- Born: Airdrie, Scotland
- Education: University of Bristol
- Scientific career
- Fields: Liquid crystals
- Workplaces: University of Oxford University of Bath University of Strathclyde University of Manchester
- Thesis: Liquid crystals and tangent unit-vector fields in polyhedral geometries (2006)
- Doctoral advisor: Jonathan Robbins Maxim Zyskin

= Apala Majumdar =

British applied mathematician

Apala Majumdar is a British applied mathematician specialising in the mathematics of liquid crystals. She is a professor of Applied Mathematics at the Department of Mathematics, University of Manchester.

==Education and career==
Majumdar did her undergraduate studies at the University of Bristol.
As a graduate student at Bristol, she also worked with Hewlett Packard Laboratories.
She was awarded a PhD in applied mathematics at the University of Bristol in 2006; her dissertation, Liquid crystals and tangent unit-vector fields in polyhedral geometries, was jointly supervised by Jonathan Robbins and Maxim Zyskin.

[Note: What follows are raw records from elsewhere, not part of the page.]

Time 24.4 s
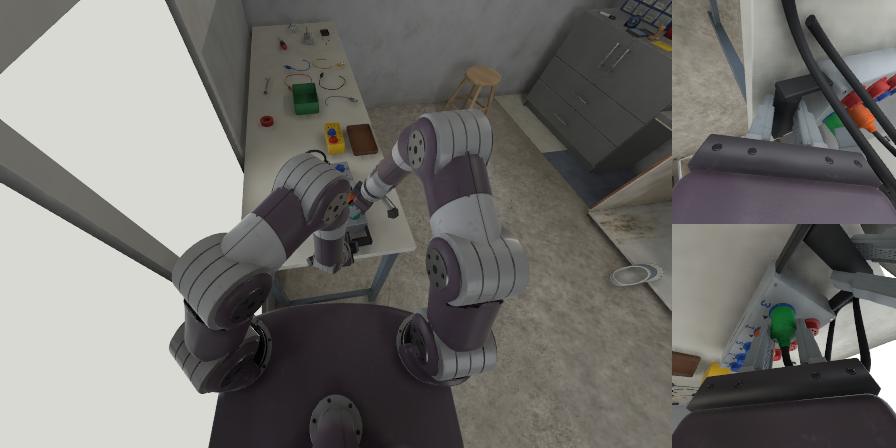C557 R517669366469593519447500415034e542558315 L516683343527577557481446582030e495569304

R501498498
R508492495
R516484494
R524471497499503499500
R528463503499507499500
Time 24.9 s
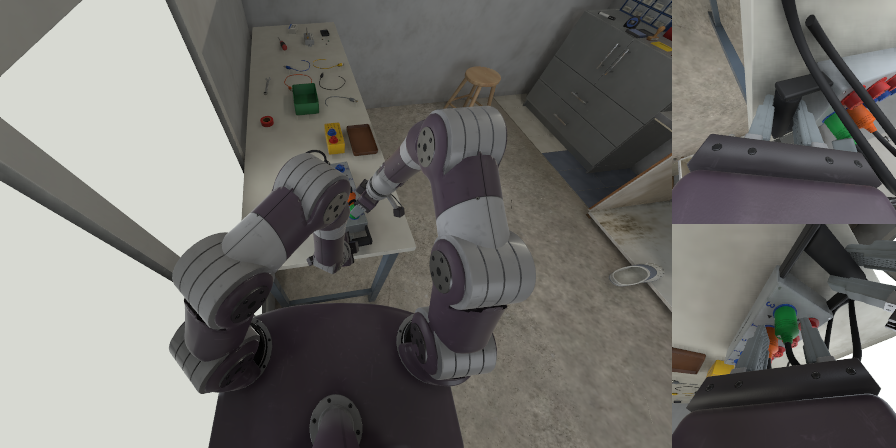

After working as a Royal Commission of the Exhibition of 1851 Research Fellow at the University of Oxford, she moved to the University of Bath in 2012, having been awarded a 5-year EPSRC Career Acceleration Fellowship in 2011. At Bath she became a Reader and the Director of the Centre for Nonlinear Mechanics (2018-2019). In 2019 she was appointed as a professor of Applied Mathematics at the University of Strathclyde and moved to University of Manchester in 2025.

==Recognition==
The British Liquid Crystal Society gave Majumdar their Young Scientist Award in 2012.
The London Mathematical Society gave her their Anne Bennett Prize in 2015.
In 2019 she was the winner of the academic category of the FDM Everywoman in Technology Awards. In 2024, she was elected as a fellow of the Royal Society of Edinburgh.